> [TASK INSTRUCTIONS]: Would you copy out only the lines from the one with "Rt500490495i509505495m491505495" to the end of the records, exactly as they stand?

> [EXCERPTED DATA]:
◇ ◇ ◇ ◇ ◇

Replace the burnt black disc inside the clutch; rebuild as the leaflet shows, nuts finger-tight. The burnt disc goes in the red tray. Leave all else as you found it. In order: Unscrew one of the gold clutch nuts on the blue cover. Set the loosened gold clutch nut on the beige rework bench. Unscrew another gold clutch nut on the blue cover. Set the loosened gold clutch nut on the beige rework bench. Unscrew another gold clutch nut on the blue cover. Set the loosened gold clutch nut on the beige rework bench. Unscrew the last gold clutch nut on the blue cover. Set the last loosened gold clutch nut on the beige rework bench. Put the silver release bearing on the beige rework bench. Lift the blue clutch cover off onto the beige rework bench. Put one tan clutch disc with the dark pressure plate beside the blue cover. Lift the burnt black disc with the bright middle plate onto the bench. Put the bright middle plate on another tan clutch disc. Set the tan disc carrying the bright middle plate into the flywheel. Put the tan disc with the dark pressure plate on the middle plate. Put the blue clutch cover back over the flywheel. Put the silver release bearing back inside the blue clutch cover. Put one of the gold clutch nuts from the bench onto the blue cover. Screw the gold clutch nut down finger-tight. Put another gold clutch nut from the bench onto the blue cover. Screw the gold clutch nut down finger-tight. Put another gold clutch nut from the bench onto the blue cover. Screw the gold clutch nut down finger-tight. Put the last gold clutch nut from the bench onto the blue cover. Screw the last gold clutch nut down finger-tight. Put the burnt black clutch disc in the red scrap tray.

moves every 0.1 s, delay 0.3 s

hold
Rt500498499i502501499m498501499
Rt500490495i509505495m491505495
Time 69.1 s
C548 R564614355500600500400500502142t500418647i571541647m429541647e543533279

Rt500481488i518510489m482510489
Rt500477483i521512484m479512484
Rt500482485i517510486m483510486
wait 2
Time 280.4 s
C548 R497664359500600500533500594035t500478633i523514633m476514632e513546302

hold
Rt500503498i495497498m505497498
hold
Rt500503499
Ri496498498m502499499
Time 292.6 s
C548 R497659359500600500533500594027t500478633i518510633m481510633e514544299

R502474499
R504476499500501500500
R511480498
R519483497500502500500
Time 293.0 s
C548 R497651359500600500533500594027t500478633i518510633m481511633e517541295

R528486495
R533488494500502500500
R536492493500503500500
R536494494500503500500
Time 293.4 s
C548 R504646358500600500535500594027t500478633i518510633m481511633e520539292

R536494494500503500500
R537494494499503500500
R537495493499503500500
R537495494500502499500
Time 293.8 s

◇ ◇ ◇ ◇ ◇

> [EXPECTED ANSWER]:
Rt500490495i509505495m491505495
Time 69.1 s
C548 R564614355500600500400500502142t500418647i571541647m429541647e543533279

Rt500481488i518510489m482510489
Rt500477483i521512484m479512484
Rt500482485i517510486m483510486
wait 2
Time 280.4 s
C548 R497664359500600500533500594035t500478633i523514633m476514632e513546302

hold
Rt500503498i495497498m505497498
hold
Rt500503499
Ri496498498m502499499
Time 292.6 s
C548 R497659359500600500533500594027t500478633i518510633m481510633e514544299

R502474499
R504476499500501500500
R511480498
R519483497500502500500
Time 293.0 s
C548 R497651359500600500533500594027t500478633i518510633m481511633e517541295

R528486495
R533488494500502500500
R536492493500503500500
R536494494500503500500
Time 293.4 s
C548 R504646358500600500535500594027t500478633i518510633m481511633e520539292

R536494494500503500500
R537494494499503500500
R537495493499503500500
R537495494500502499500
Time 293.8 s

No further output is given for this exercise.